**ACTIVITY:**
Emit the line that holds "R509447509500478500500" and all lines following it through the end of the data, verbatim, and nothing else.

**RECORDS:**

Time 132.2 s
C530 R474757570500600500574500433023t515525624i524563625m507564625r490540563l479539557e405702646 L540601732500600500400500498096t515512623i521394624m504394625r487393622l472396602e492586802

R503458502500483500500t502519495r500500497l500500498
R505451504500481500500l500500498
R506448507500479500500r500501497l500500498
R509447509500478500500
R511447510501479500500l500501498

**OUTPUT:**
R509447509500478500500
R511447510501479500500l500501498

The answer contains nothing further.